Utah Jazz: A Season Summed Up By Banging of Knees

A banging of knees and a win at the buzzer in Game 1 of the series went a long way to summing up the whole season for the Utah Jazz.

If Game 1 of the Utah Jazz first round playoff series against the Los Angeles Clippers did anything, it summed up the 2016-17 season for those that haven’t kept up with basketball in Utah.

Depleted by injury, the Jazz fight harder than any team in the league and consistently win games they really shouldn’t. The fact they were even in this game toward the end was on the back of a monumental team effort, but to win it 97-95 at the buzzer was a just reward for a team that never quits.

As the team that has allowed the most losses as a result of injuries to key players, it should come as no surprise the Jazz again had to deal with adversity on the night their team was the healthiest it’s been in months.

Arguably their best player and legitimate Defensive Player of the Year contender, Rudy Gobert is the key to any success the Jazz might have in the postseason.

Game 1 was 17 seconds long for Gobert, as in the first possession of his playoff career, he banged knees with Luc Mbah a Moute and needed to be carried off the court.

One possession was all it took for the Jazz to lose the league’s leader in blocked shots and defensive plus-minus.

He was unable to return, and an MRI late Saturday night not finding any structural damage according to Shams Charania of The Vertical.

For most teams, a capitulation ensues.

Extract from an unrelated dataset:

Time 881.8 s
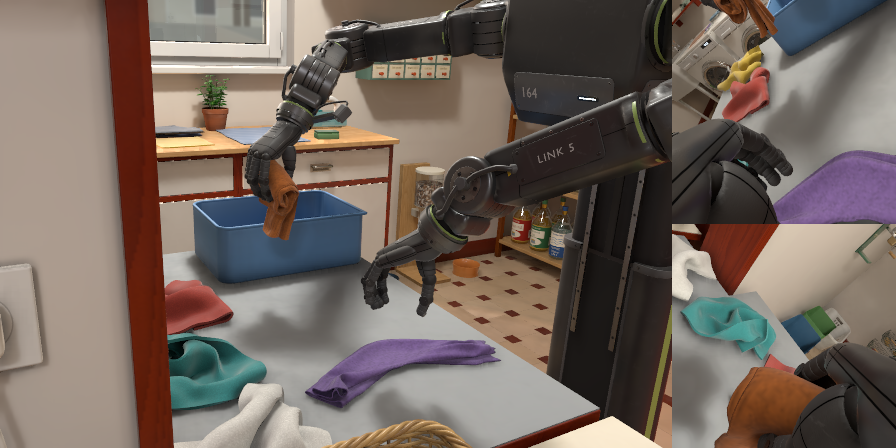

The excuse for the post-game interview is already primed and ready to go. All they need to do is go through the paces, finish the game and collect their cheque.

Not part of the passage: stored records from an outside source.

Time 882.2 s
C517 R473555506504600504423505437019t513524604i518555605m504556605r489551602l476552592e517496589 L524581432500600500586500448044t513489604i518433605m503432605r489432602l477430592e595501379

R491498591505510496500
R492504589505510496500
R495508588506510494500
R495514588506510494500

The Jazz don’t work that way.

Gobert’s teammates responded with a performance that puts them in the box-seat for this series, should Gobert return to somewhat full strength.

Joe Johnson summed up the game postmatch but in doing so, recapped the 51 wins they accumulated throughout the regular season, telling ESPN:

“I think we felt and knew that a lot of people probably were counting us out when he went down, but man, we stuck together, fought hard for 48 minutes, we had ups and downs, but at the end of the day we came out with a win.”

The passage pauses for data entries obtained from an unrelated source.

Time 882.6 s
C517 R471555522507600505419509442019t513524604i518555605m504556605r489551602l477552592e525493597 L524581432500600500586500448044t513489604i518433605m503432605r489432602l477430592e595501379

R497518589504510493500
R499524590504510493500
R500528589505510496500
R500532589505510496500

“He” could have been a reference to almost anyone in the squad this season. At times it seemed like everyone was falling over, but the Jazz fought back all season – tonight no different to the other 51 times they’ve won since October.

Gobert’s matchup with DeAndre Jordan was one that might have defined this series, and while the Jazz were able to put up a valiant effort without their emotional, shot-blocking, low-post leader, it’s unlikely to be repeated three more times in six games.

The Clippers are too good and too experienced to let the Jazz keep up the small-ball dominance – particularly Joe Johnson and his 21 points – that was their downfall in Game 1.

The Clippers won’t make the same mistake again, with most expecting an aggressive rebuttal when Game 2 tips off. If Gobert can get out onto the court, the Jazz are all of a sudden favorites to win the series, but if he doesn’t, their lack of interior defense might prove too much to overcome, despite the early 1-0 series lead.